Under Solomon’s reign, the borders of Israel expanded northward to the Euphrates and southward to Egypt and he brought great wealth and prosperity to the nation through international trade. Solomon, like Saul, allowed his heart to turn from God and shortly after his death, the nation split into two weaker nations. Israel in the north and Judah in the south became the divided monarchy. The Davidic dynasty continued in Judah for almost 350 years. The Assyrian empire emerged and for a while dominated the political landscape of Syria-Palestine.
When Assyria began to experience internal weakness, the divided monarchy led by Jeroboam II in Israel and Uzziah in Judah, experienced a time of prosperity. Moral decay and social injustice began to consume the soul of Israel and Judah. This was the backdrop for the first of the classical prophets: Amos, Hosea, Isaiah, and Micah. God raised up his servants to warn the nations of impending doom and to call them to repentance (p. 53). Assyria rose again to full strength and was “ready to be used as God’s instrument of destruction against the rebellious northern Israel” (p. 54).

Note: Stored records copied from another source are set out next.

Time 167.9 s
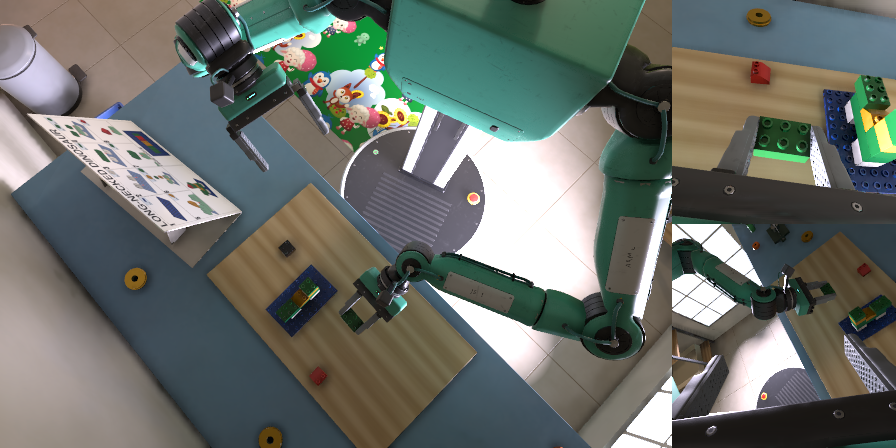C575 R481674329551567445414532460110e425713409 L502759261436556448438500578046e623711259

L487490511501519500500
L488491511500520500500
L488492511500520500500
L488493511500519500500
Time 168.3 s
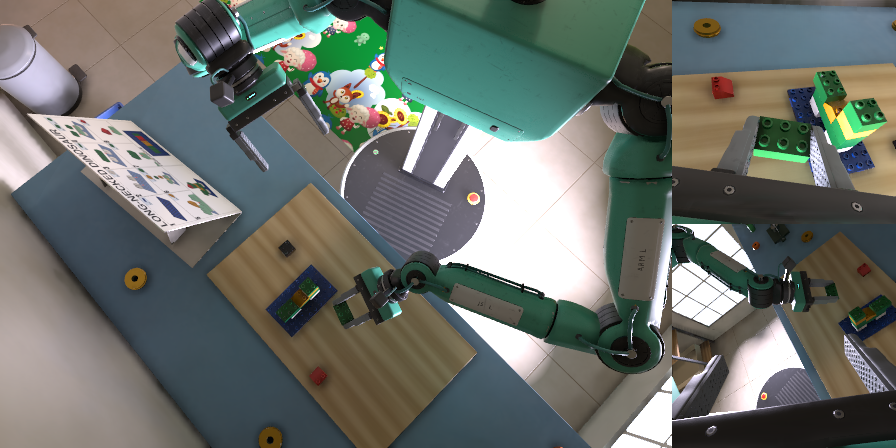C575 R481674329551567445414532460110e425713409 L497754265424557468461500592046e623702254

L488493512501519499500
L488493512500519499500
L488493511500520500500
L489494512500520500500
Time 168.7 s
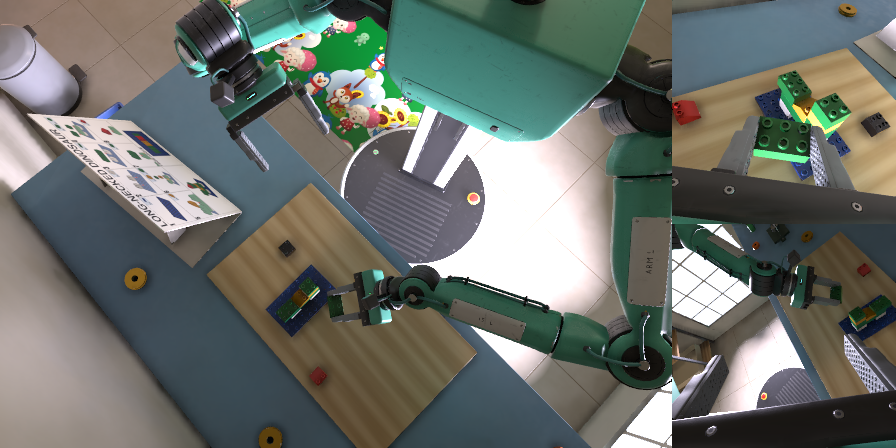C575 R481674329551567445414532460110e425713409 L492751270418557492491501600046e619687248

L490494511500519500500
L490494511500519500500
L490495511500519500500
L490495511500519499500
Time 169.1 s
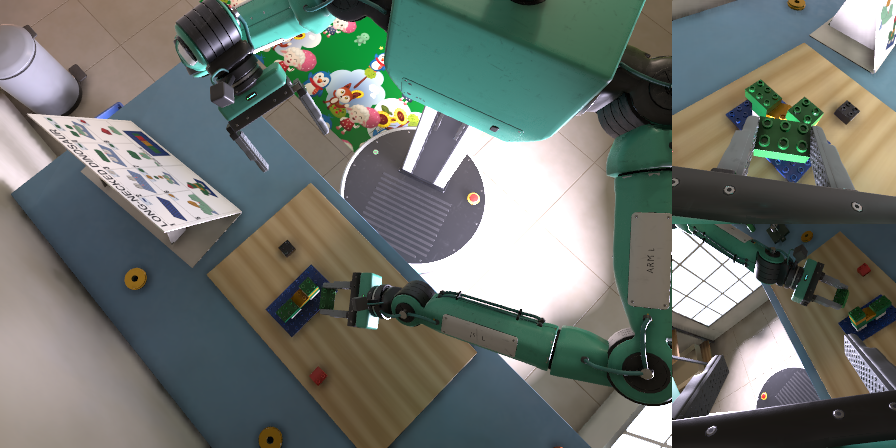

Babylonia emerged as a formidable foe against Assyria and eventually captured Jerusalem, taking King Jehoiachin into exile, along with many people of Jerusalem, including Ezekiel. They destroyed the city and tore down the temple, effectively ending the Davidic Dynasty. The loss of temple and kingship was a dominant and formative event in the Old Testament history. It forced the nation to re-think theological assumptions and re-formulate Israel’s earlier religious convictions, especially the nature of God’s covenant. Thus, emerged some of Israel’s most significant prophetic figures: Jeremiah, Habakkuk and Ezekiel.